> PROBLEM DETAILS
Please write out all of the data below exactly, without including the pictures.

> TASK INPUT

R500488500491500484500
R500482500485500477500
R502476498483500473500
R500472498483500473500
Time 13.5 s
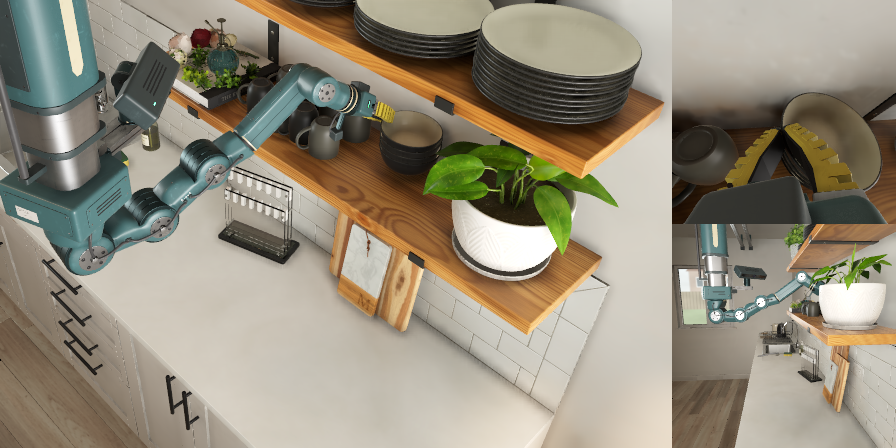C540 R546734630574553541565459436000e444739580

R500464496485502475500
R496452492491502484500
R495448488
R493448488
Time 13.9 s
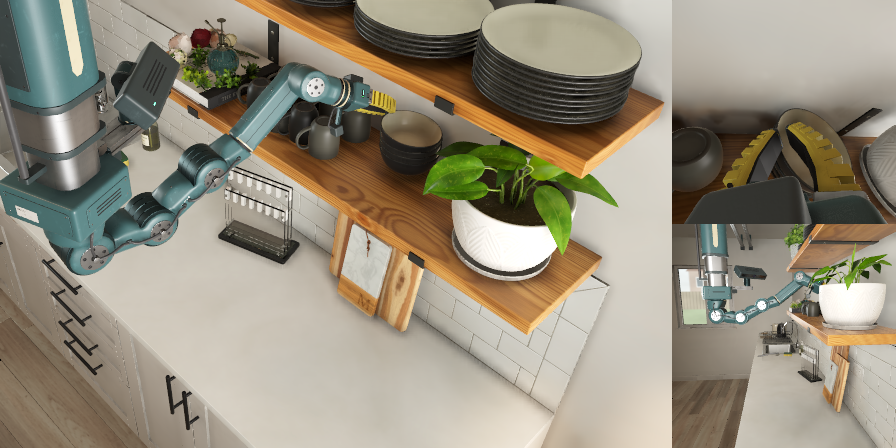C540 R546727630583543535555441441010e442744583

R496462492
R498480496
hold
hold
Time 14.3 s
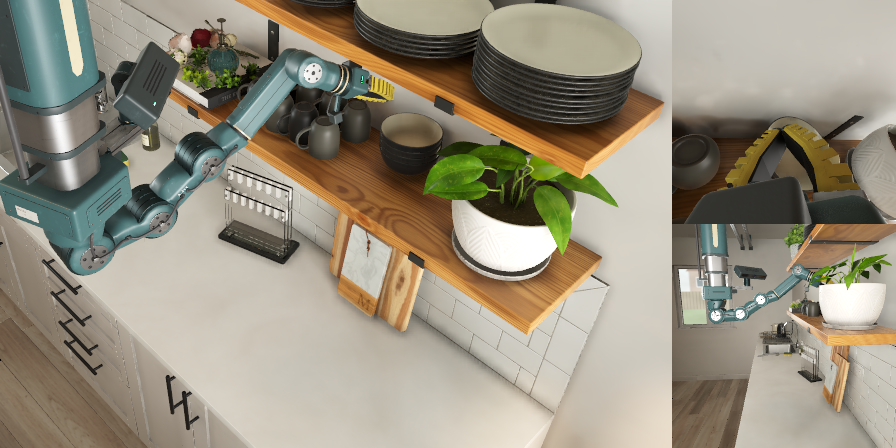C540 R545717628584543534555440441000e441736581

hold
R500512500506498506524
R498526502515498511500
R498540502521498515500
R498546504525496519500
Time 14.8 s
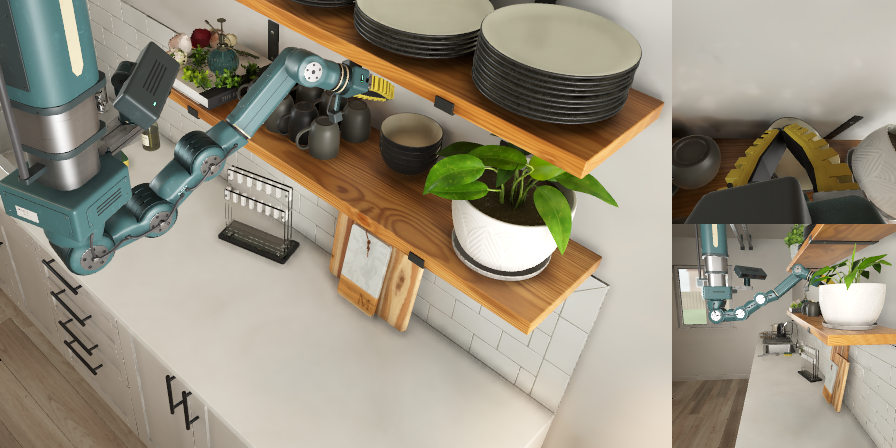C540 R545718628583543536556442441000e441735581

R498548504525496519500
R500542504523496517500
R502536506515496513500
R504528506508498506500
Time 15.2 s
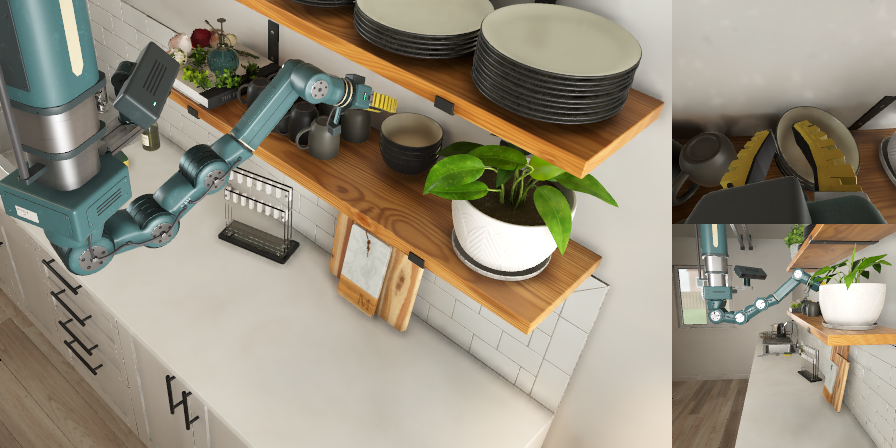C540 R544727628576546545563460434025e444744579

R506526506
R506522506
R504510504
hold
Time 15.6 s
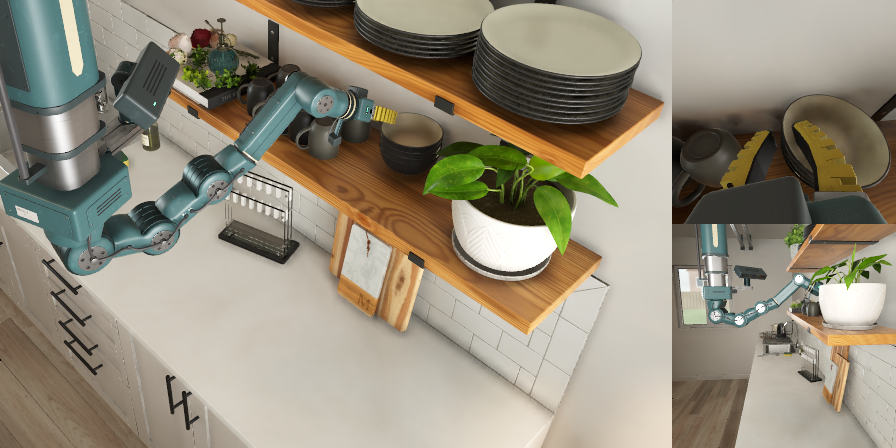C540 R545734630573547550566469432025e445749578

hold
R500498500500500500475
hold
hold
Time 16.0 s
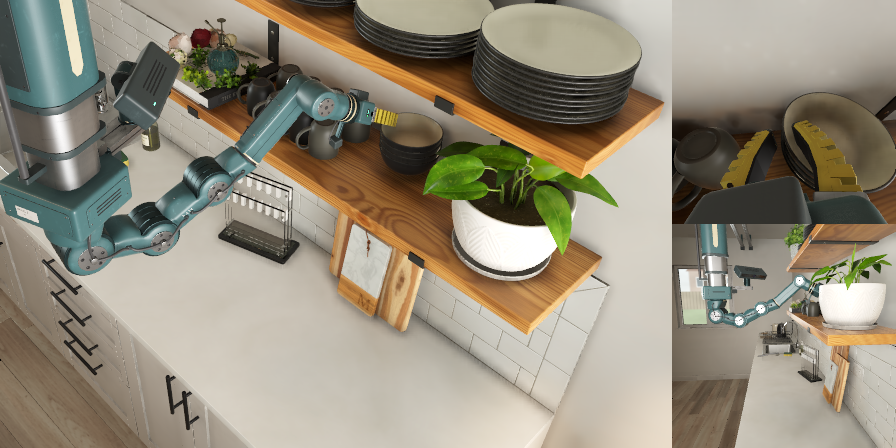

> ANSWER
R500488500491500484500
R500482500485500477500
R502476498483500473500
R500472498483500473500
Time 13.5 s
C540 R546734630574553541565459436000e444739580

R500464496485502475500
R496452492491502484500
R495448488
R493448488
Time 13.9 s
C540 R546727630583543535555441441010e442744583

R496462492
R498480496
hold
hold
Time 14.3 s
C540 R545717628584543534555440441000e441736581

hold
R500512500506498506524
R498526502515498511500
R498540502521498515500
R498546504525496519500
Time 14.8 s
C540 R545718628583543536556442441000e441735581

R498548504525496519500
R500542504523496517500
R502536506515496513500
R504528506508498506500
Time 15.2 s
C540 R544727628576546545563460434025e444744579

R506526506
R506522506
R504510504
hold
Time 15.6 s
C540 R545734630573547550566469432025e445749578

hold
R500498500500500500475
hold
hold
Time 16.0 s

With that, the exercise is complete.